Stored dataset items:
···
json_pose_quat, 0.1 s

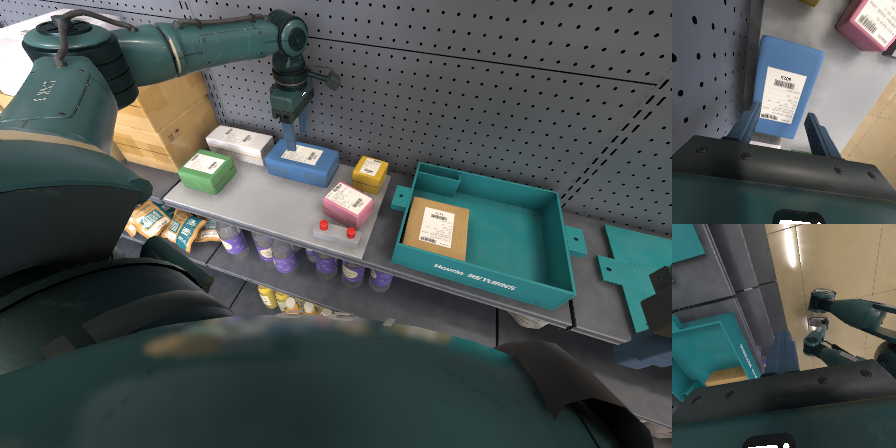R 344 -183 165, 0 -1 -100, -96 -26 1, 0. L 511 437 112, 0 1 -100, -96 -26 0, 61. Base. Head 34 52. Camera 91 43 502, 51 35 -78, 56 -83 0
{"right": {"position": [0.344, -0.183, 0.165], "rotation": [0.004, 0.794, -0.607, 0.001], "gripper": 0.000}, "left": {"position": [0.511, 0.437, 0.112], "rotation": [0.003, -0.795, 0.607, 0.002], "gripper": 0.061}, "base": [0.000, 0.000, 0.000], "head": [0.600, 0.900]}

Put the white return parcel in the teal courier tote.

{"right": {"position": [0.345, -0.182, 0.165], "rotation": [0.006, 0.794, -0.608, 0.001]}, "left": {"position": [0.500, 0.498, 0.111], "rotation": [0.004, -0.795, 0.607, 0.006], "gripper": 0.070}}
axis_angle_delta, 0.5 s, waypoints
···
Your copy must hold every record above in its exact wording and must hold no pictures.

json_pose_quat, 0.1 s

R 344 -183 165, 0 -1 -100, -96 -26 1, 0. L 511 437 112, 0 1 -100, -96 -26 0, 61. Base. Head 34 52. Camera 91 43 502, 51 35 -78, 56 -83 0
{"right": {"position": [0.344, -0.183, 0.165], "rotation": [0.004, 0.794, -0.607, 0.001], "gripper": 0.000}, "left": {"position": [0.511, 0.437, 0.112], "rotation": [0.003, -0.795, 0.607, 0.002], "gripper": 0.061}, "base": [0.000, 0.000, 0.000], "head": [0.600, 0.900]}

Put the white return parcel in the teal courier tote.

{"right": {"position": [0.345, -0.182, 0.165], "rotation": [0.006, 0.794, -0.608, 0.001]}, "left": {"position": [0.500, 0.498, 0.111], "rotation": [0.004, -0.795, 0.607, 0.006], "gripper": 0.070}}
axis_angle_delta, 0.5 s, waypoints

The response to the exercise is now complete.